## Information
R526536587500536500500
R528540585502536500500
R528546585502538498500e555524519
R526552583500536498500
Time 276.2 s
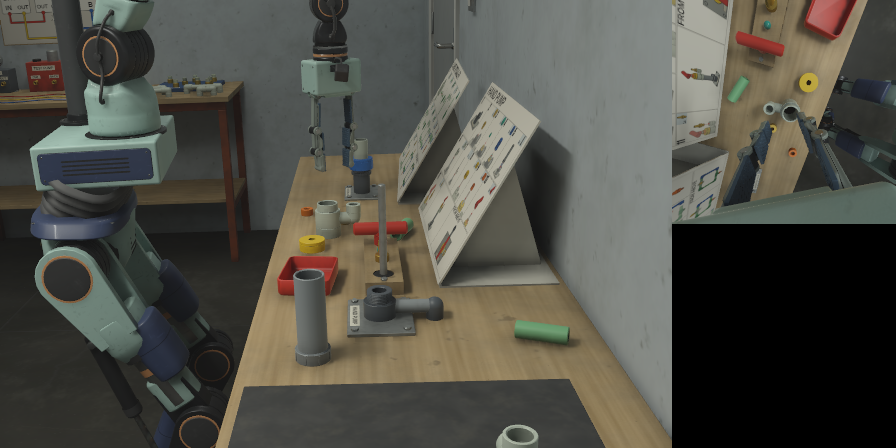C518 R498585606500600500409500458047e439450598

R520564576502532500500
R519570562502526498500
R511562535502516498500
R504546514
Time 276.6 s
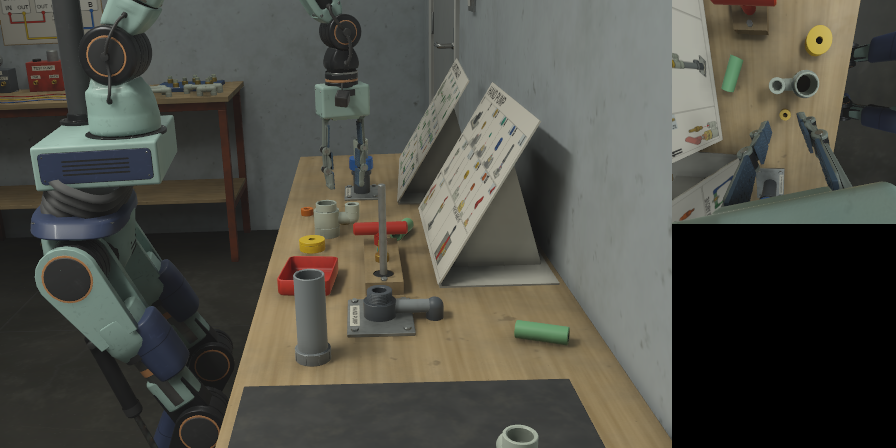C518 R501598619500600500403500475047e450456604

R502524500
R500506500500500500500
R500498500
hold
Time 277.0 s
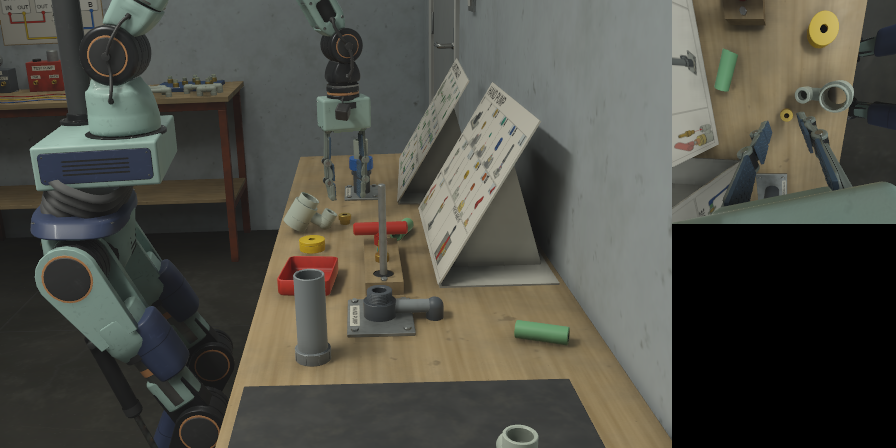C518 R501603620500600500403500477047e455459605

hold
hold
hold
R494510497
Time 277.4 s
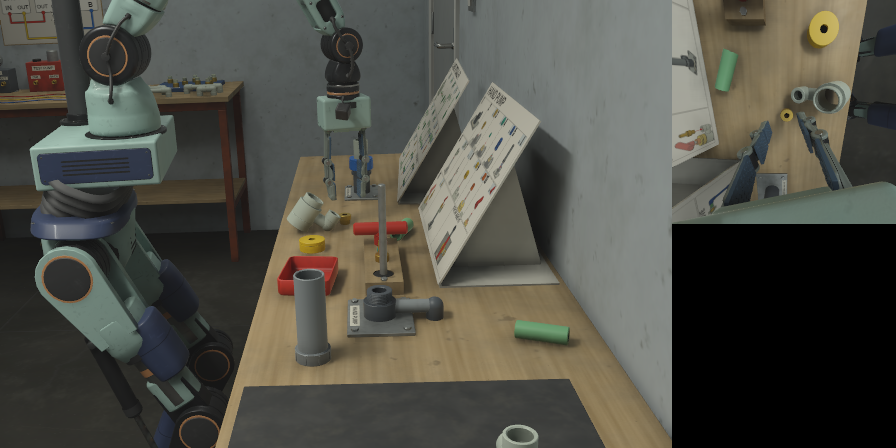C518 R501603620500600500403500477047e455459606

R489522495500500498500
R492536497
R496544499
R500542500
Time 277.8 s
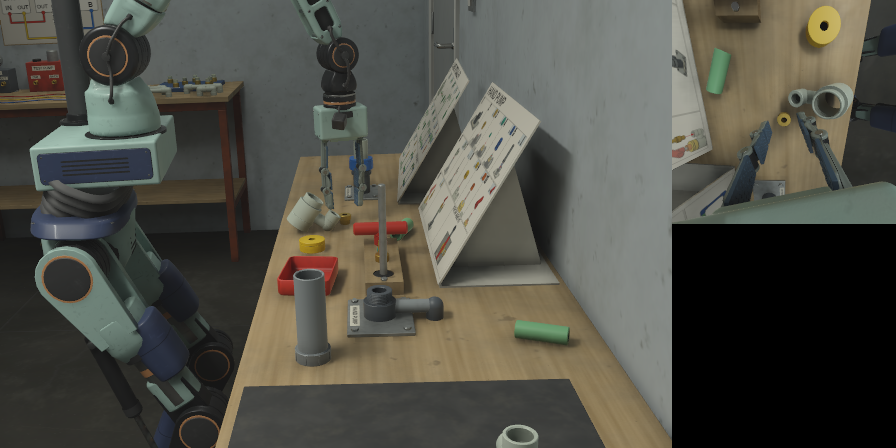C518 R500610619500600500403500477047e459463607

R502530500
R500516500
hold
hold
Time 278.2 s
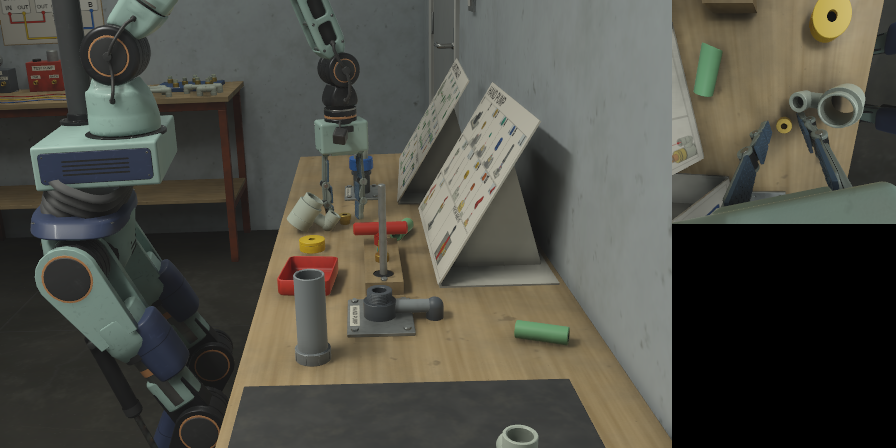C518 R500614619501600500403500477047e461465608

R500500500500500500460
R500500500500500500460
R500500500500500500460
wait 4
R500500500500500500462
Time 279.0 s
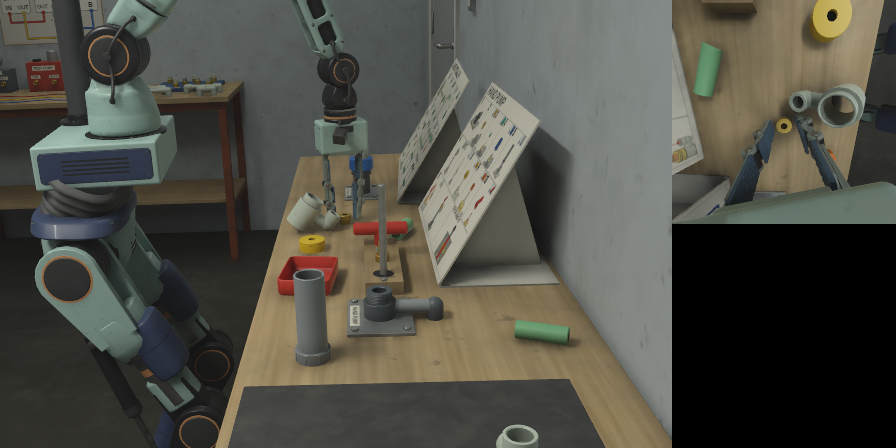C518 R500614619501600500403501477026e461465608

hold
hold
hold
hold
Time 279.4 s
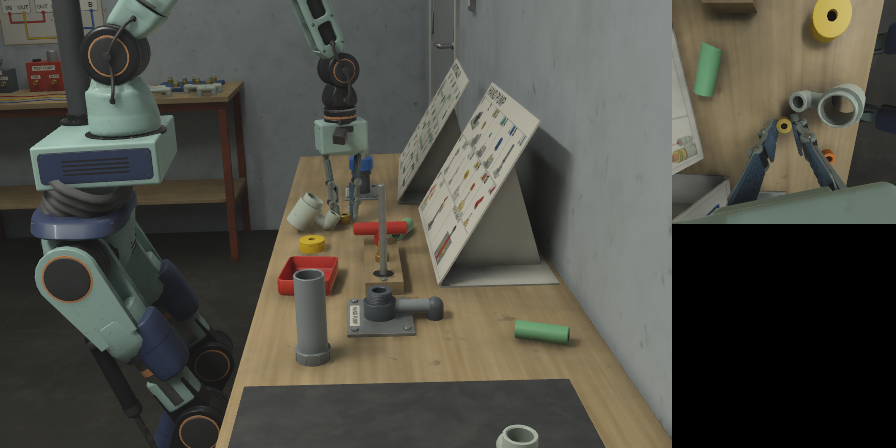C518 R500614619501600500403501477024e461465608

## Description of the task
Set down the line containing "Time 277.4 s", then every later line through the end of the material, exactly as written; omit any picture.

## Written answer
Time 277.4 s
C518 R501603620500600500403500477047e455459606

R489522495500500498500
R492536497
R496544499
R500542500
Time 277.8 s
C518 R500610619500600500403500477047e459463607

R502530500
R500516500
hold
hold
Time 278.2 s
C518 R500614619501600500403500477047e461465608

R500500500500500500460
R500500500500500500460
R500500500500500500460
wait 4
R500500500500500500462
Time 279.0 s
C518 R500614619501600500403501477026e461465608

hold
hold
hold
hold
Time 279.4 s
C518 R500614619501600500403501477024e461465608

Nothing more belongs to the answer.